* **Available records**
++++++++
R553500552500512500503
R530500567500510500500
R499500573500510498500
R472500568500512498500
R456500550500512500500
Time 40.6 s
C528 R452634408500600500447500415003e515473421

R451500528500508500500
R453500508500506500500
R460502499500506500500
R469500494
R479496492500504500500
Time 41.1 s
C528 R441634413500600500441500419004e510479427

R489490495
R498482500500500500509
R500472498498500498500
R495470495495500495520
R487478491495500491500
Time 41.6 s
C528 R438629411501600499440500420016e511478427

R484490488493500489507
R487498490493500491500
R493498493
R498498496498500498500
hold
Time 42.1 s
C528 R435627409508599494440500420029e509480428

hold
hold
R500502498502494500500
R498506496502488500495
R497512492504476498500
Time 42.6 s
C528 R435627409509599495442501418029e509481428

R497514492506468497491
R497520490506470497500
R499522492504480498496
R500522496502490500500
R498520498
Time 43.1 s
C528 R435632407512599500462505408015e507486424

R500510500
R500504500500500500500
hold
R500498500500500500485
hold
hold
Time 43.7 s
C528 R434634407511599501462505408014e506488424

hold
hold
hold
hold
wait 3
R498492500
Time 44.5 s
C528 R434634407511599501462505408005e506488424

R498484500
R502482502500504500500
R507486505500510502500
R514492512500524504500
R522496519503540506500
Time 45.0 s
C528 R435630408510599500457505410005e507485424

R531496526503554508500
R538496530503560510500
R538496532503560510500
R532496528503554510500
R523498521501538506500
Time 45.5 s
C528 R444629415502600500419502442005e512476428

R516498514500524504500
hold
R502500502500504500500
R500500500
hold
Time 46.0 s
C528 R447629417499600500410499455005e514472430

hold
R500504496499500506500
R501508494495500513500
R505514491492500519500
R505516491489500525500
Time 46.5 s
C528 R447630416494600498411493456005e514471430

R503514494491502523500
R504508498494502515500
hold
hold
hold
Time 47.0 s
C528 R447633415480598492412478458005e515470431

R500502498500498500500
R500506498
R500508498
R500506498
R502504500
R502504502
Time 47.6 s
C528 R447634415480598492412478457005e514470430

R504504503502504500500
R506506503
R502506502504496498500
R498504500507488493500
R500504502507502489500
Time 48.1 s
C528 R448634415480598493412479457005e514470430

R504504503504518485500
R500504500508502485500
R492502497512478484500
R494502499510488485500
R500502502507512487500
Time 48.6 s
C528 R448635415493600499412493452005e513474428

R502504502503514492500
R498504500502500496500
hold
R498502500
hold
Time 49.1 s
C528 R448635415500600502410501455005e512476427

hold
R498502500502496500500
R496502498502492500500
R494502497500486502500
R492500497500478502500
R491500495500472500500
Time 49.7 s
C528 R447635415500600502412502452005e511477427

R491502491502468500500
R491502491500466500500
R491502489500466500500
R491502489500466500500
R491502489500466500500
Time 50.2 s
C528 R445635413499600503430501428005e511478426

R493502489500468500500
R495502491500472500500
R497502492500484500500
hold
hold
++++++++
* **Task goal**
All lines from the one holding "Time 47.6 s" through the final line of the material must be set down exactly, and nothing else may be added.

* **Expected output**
Time 47.6 s
C528 R447634415480598492412478457005e514470430

R504504503502504500500
R506506503
R502506502504496498500
R498504500507488493500
R500504502507502489500
Time 48.1 s
C528 R448634415480598493412479457005e514470430

R504504503504518485500
R500504500508502485500
R492502497512478484500
R494502499510488485500
R500502502507512487500
Time 48.6 s
C528 R448635415493600499412493452005e513474428

R502504502503514492500
R498504500502500496500
hold
R498502500
hold
Time 49.1 s
C528 R448635415500600502410501455005e512476427

hold
R498502500502496500500
R496502498502492500500
R494502497500486502500
R492500497500478502500
R491500495500472500500
Time 49.7 s
C528 R447635415500600502412502452005e511477427

R491502491502468500500
R491502491500466500500
R491502489500466500500
R491502489500466500500
R491502489500466500500
Time 50.2 s
C528 R445635413499600503430501428005e511478426

R493502489500468500500
R495502491500472500500
R497502492500484500500
hold
hold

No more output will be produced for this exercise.